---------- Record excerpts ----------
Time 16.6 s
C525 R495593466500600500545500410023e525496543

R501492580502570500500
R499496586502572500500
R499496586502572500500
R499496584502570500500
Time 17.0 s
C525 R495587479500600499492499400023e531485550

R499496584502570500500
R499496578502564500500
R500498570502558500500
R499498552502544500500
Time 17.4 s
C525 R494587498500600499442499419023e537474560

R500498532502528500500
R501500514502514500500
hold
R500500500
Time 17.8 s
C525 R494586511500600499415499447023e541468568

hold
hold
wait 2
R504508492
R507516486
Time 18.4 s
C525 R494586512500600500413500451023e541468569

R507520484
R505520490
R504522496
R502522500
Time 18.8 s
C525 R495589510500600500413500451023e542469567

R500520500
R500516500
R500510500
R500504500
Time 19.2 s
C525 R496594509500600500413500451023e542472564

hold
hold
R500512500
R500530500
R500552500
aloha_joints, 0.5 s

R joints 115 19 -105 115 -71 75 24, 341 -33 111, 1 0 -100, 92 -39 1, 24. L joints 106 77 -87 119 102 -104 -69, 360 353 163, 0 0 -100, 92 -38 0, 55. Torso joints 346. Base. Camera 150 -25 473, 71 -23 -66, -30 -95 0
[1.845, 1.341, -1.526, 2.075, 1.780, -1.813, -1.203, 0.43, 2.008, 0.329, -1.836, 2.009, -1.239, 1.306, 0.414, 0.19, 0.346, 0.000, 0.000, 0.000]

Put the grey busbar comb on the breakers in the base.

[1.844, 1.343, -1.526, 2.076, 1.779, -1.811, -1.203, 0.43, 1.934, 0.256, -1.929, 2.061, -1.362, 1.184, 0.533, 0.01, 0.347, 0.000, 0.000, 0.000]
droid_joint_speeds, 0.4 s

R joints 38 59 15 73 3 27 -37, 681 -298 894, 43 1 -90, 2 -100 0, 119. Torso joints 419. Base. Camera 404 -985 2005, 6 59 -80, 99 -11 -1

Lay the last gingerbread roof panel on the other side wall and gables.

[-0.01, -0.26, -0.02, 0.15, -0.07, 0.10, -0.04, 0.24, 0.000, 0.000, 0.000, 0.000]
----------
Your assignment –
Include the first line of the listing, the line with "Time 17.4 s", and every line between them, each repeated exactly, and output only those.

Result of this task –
Time 16.6 s
C525 R495593466500600500545500410023e525496543

R501492580502570500500
R499496586502572500500
R499496586502572500500
R499496584502570500500
Time 17.0 s
C525 R495587479500600499492499400023e531485550

R499496584502570500500
R499496578502564500500
R500498570502558500500
R499498552502544500500
Time 17.4 s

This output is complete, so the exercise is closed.